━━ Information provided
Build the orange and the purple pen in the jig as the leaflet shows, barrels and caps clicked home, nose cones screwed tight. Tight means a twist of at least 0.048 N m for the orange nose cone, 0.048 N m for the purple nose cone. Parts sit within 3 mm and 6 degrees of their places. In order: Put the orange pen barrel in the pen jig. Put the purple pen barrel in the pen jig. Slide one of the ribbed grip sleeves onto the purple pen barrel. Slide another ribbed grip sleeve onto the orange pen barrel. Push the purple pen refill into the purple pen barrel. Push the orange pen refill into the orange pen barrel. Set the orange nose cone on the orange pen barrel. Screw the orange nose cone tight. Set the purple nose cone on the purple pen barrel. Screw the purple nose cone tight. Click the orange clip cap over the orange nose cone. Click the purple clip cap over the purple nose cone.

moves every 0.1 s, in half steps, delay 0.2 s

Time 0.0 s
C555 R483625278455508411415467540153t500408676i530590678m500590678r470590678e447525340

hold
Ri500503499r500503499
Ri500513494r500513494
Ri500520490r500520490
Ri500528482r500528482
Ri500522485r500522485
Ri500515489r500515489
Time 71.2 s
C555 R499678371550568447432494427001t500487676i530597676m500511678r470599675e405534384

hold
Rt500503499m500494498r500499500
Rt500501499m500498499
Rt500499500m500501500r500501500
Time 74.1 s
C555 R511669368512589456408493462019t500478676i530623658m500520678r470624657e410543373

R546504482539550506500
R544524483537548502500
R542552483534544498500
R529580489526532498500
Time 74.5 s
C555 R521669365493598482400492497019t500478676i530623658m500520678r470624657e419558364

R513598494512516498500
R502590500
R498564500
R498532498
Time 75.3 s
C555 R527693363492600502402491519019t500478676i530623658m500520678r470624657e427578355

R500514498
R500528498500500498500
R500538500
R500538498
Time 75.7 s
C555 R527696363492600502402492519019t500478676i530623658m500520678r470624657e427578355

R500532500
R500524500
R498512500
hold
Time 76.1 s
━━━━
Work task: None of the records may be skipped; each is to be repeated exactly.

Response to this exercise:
Build the orange and the purple pen in the jig as the leaflet shows, barrels and caps clicked home, nose cones screwed tight. Tight means a twist of at least 0.048 N m for the orange nose cone, 0.048 N m for the purple nose cone. Parts sit within 3 mm and 6 degrees of their places. In order: Put the orange pen barrel in the pen jig. Put the purple pen barrel in the pen jig. Slide one of the ribbed grip sleeves onto the purple pen barrel. Slide another ribbed grip sleeve onto the orange pen barrel. Push the purple pen refill into the purple pen barrel. Push the orange pen refill into the orange pen barrel. Set the orange nose cone on the orange pen barrel. Screw the orange nose cone tight. Set the purple nose cone on the purple pen barrel. Screw the purple nose cone tight. Click the orange clip cap over the orange nose cone. Click the purple clip cap over the purple nose cone.

moves every 0.1 s, in half steps, delay 0.2 s

Time 0.0 s
C555 R483625278455508411415467540153t500408676i530590678m500590678r470590678e447525340

hold
Ri500503499r500503499
Ri500513494r500513494
Ri500520490r500520490
Ri500528482r500528482
Ri500522485r500522485
Ri500515489r500515489
Time 71.2 s
C555 R499678371550568447432494427001t500487676i530597676m500511678r470599675e405534384

hold
Rt500503499m500494498r500499500
Rt500501499m500498499
Rt500499500m500501500r500501500
Time 74.1 s
C555 R511669368512589456408493462019t500478676i530623658m500520678r470624657e410543373

R546504482539550506500
R544524483537548502500
R542552483534544498500
R529580489526532498500
Time 74.5 s
C555 R521669365493598482400492497019t500478676i530623658m500520678r470624657e419558364

R513598494512516498500
R502590500
R498564500
R498532498
Time 75.3 s
C555 R527693363492600502402491519019t500478676i530623658m500520678r470624657e427578355

R500514498
R500528498500500498500
R500538500
R500538498
Time 75.7 s
C555 R527696363492600502402492519019t500478676i530623658m500520678r470624657e427578355

R500532500
R500524500
R498512500
hold
Time 76.1 s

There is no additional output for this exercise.